UPDATE: Simplified version of the problem.

This is a model based on a plug flow reactor.
$ \Bigg\{ \begin{array}{} \dot{x} = \frac{c_1 x f(x)}{y} + \frac{\partial x}{\partial z} \\ \dot{y} = c_2 f(x) \end{array} $

Where c1 and c2 are constants. This is a model of a physical process and it was shown that z dimension is quantified by a chunks of a constant size h and x is monotonously increasing, so $\frac{\partial x}{\partial z}=\frac{\Delta x}{\Delta z}=\frac{x_i - x_{i-1}}{h}$

f[x_] := ...;
system := {
  x'[t] == c1*x*f[x[t]]/y[t] + (x[t] - ?)/h,
  y'[t] == c2*f[x[t]],
  x[0] == 0, y[0] == 0.15};
solution = First@NDSolve[system, {x, y}, {t, 0, 25900000}, Method -> "BDF"];
  • $\begingroup$ First of all, you can already solve for R(t) by hand.
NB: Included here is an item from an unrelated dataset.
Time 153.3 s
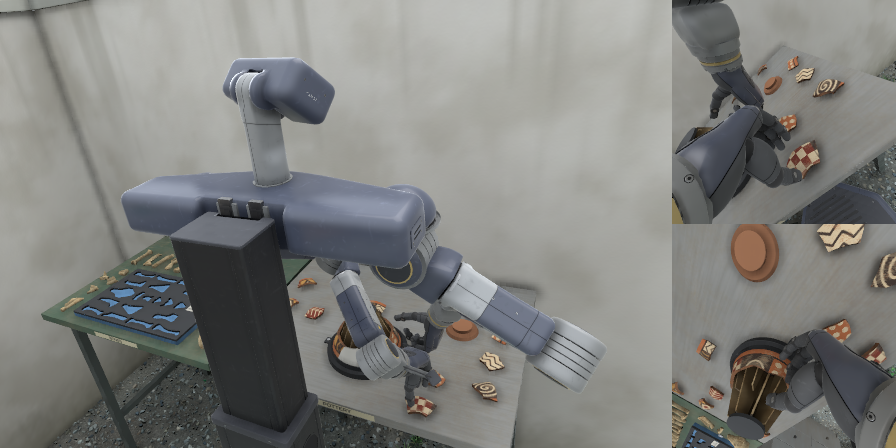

Second, the remaining equation probably should have C replaced by C_i. Is that what you mean? You will then also need the initial conditions for all C_i, I would guess. With that, you would have a coupled system of first-order equations in time for the C_i. $\endgroup$
    – Jens
    Commented May 19, 2012 at 4:50
  • $\begingroup$ I've updated the question. Wb is a function dependent on C, I'm not sure if it possible to solve it by hand. $\endgroup$
    – Andrew
    Commented May 19, 2012 at 14:20
  • 1
    $\begingroup$ So, initially $x=x(y,z)$ but you would like to replace this 2d function by a finite number of 1d functions, ie, you'd like to discretise the $z$ direction by hand. Right? $\endgroup$
    – acl
    Commented May 19, 2012 at 17:07
  • 1
    $\begingroup$ @Andrew then you need to solve a set of differential equations for $x_i(y,t)$ (ie, a set of variables, not a single var) and $y(x_1,\ldots,x_N,t)$, whereas you're trying to set the problem up for a single $x$. $\endgroup$
    – acl
    Commented May 19, 2012 at 17:30
  • 1
    $\begingroup$ Look up Delayed Differential Equations in the documentation (howto/SolveDelayDifferentialEquations). Your ?? will be x[t-h]. Also figure out the correct initial condition because you will need to specify it for a range of values. $\endgroup$ Commented May 20, 2012 at 16:10

2 Answers 2


It seems (from the comments) that what you want to do is this: initially x=x(y,z) but you would like to replace this function of 2 vars by a finite number of functions of 1 var, ie, you'd like to discretize the $z$ direction by hand. This means that you need to solve a set of differential equations for the $x_i(y,t)$ (a set of functions, not a single fun) and $y(x_1,\ldots,x_N,t)$.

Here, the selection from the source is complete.